Vallés pasó por revistas como Mata Ratos, Por Favor o El Víbora, sin llegar a encajar en ninguna de ellas. Pasó una temporada en París, donde hizo amistad con Willem y otros brillantes representantes del humor local más bestia, pero acabó volviendo a Barcelona como el que regresa al lugar del crimen. En casi medio siglo, sólo ha publicado tres (soberbios) álbumes: Cuarenta años de balde (1976), ¡Joder con los Aguirre! (1988) y Mira que eres perro (2015). La mayoría de su extensa obra, pues, permanece desperdigada por las diferentes publicaciones por las que pasó en un momento u otro de su particular existencia. Vallés siempre fue un dibujante caótico y desordenado, uno de los últimos especímenes de la bohemia clásica. Nunca entregaba a tiempo, lo que solía conducir a su despido del diario de turno y a incrementar la mala fama del redactor (y amigo: no diré nombres) que lo había recomendado. Si te invitaba a comer a su casa, llegabas, te decía que tenía la nevera vacía y acababas llenándosela tú (esto me pasó a mí). De ve en cuando, practicaba el noble arte del sablazo y lo hacía con la misma gracia que el padre de Peret en la canción El mig amic (cuando me resistí a su cuarto ataque, tuvo el cuajo de acusarme de roñica, pues yo trabajaba en esa época para El País y, como me espetó el interfecto, “¡Cómo eres, Ramón! Con la pasta que le sacas a Polanco…”)

Era imposible enfadarse con Vallés. Había en su desfachatez una inocencia que te desarmaba. Vallés te hacía reír desde el papel y en vivo y en directo. Su especialidad era fijarse en los elementos más cutres de la vida y sacarles jugo, como hizo con personajes como Javi, el hijo de la portera y, sobre todo, Los hermanos Aguirre, dos sujetos atrabiliarios que atravesaban la ciudad alterando de forma subnormal la paz social (en una de sus historias, uno de ellos distraía a un quiosquero de la Rambla mientras el otro se la meneaba con una revista porno que no pensaba comprar) y para los que se inspiró en una pareja de gemelos de mediana edad que se tiraron años pateándose el Ensanche barcelonés, avanzando de forma descoyuntada, haciendo muecas y vestidos exactamente igual, como su tuvieran ocho años, pero de traje y corbata.

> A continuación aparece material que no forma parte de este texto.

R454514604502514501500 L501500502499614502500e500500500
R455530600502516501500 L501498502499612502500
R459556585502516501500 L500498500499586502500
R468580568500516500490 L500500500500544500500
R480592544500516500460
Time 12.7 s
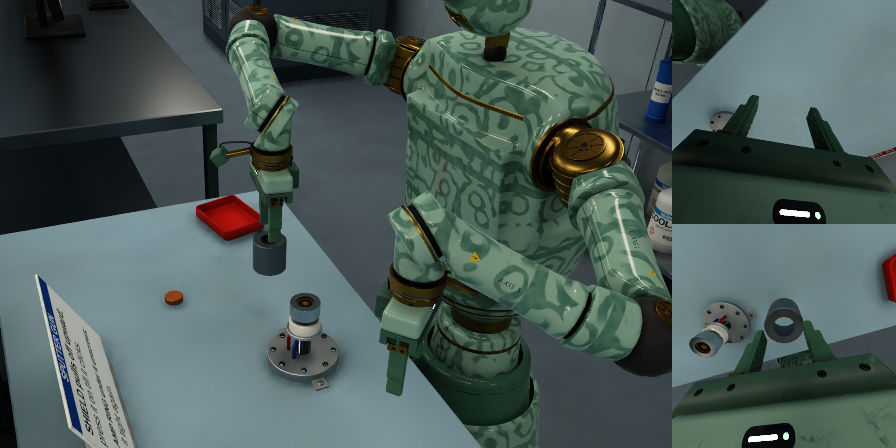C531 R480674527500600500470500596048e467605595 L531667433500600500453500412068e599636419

Yo me los crucé a menudo y siempre me llamaron la atención, pero Vallés sacó petróleo de ellos. Un día solo vi a uno. Y no mucho después, a ninguno. Supongo que murieron sin que nadie llegase a saber quiénes eran y qué pretendían. Menos Vallés, que les regaló una personalidad (desquiciada) y los utilizó para desarrollar su delirante inventiva humorística.

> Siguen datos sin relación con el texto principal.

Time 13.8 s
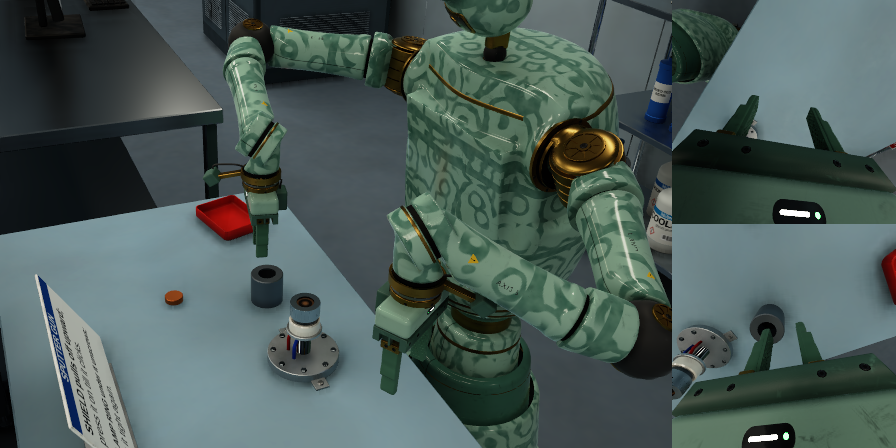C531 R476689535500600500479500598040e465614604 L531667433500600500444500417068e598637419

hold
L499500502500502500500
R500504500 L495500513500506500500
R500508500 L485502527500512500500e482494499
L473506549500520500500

En cierta ocasión, Vallés me resumió su vida sentimental: “Mi primera mujer me mantenía. Con la segunda, íbamos a pachas. Y a la tercera la mantengo yo. Voy de mal en peor…”. La tercera en cuestión (y madre de sus hijos) era una gitana encantadora que le llamaba por el apellido (estabas hablando con él y de repente oías un grito: “¿Valleeeeeeeeeés!”; nunca sabías si se requería su colaboración o si había sido pillado en un renuncio). Cuando murió, nuestro hombre acusó el golpe y empezó lo que podríamos llamar su retiro, lejos de la (precaria) industria del cómic y del mundanal ruido. Nunca fue comprendido por un público mayoritario ni él hizo el menor esfuerzo por lograrlo, pero para mí (y unos cuantos más) es lo más parecido a un genio del humor disparatado que hemos tenido en la historieta española.